Flipt: Continuous Configuration

Overview

Flipt is an open-source feature flag tool that we use for backend feature-flags. For clarity, we refer to this capability as 'continuous configuration' or 'Fipt flags', not 'feature flagging' to distinguish between Flipt (which does not involve userId/organizationIddeterminations) and PostHog, which is used for frontend feature flags based on the actual user and organization context.

Continuous configuration is useful for dark deployments and canary deployments, where a new or revise code path in a service is either entirely disabled or only enabled for a certain percentage of service instances. This is a crucial capability for us, as we practice continuous deployment and therefore deploy to production for every single PR, as soon as it is merged.

Continuous configuration is distinct from environment variable configuration for long-term service config that the service relies on to even start such as database connection secrets. Flipt should not be used for values that are necessary for a service to run nor for secrets. It is specifically for the purpose of changing service behaviour on the fly, without restarting/reploying a service.

A key use-case is rollbacks. Instead of actually rolling back a service's container image, we can simply toggle the Flipt 'rollout' for a given 'flag' to false, and suddenly the service has rolled back to its previous behaviour before the (seemingly buggy) new code was introduced.

Similarly, continuous configuration allows us to separate deployment of new code to production from deployment of new logic to production. As long as developers properly use Flipt to contain major new service behaviour behind a Flipt flag, we can continuously deploy code without necessarily activating that new code path at the same time.

Flipt has their own docs (opens in a new tab) which are a good starting point, as while we run Flipt ourselves on ECS, we haven't forked the source code and run it just as it is out-of-the-box.

Services can use the Go (opens in a new tab) and Node (opens in a new tab) SDKs to integrate Flipt.

API

From the consuming service standpoint, the Flipt API is exactly as documented in the Flipt docs.

For developers looking to configure Flipt rules for their service, it's key to understand that our deployment of Flipt does not use a database, so we don't use the Flipt API to configure our flags. Instead, Flipt polls a dedicated S3 bucket and caches the values returned in memory.

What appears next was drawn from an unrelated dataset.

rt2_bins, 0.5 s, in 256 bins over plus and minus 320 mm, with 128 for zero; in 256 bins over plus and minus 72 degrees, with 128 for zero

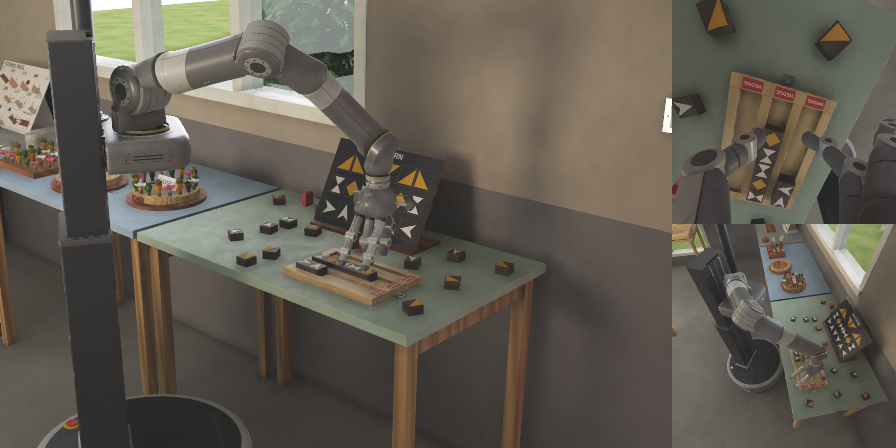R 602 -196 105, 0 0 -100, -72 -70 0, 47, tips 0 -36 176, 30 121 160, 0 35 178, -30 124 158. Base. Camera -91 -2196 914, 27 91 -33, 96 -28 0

The YAML files in that bucket conform to the Flipt configuration file schema and are pushed to the bucket from the pivot-internal GitHub repository, using Github Actions. Our Flipt instance(s) poll that S3 bucket every 15 seconds, so it takes about 45 seconds (30 seconds of GitHub Actions time included) after a commit to main that modifies our Flipt configuration fliles for the changes to take effect in Flipt. Services then poll our Flipt instance(s) every 15 seconds, bringing total time to roughly 60 seconds from commit to a change in service behavior. This means we can globally rollback in a minute for many types of issues with no rolling restarts required and in fact no role for the ECS control plane at all.

Deployment

Flipt runs in our ECS cluster. It is stateless and just needs access to read from S3. Consuming services can reach it using ECS Service Connect.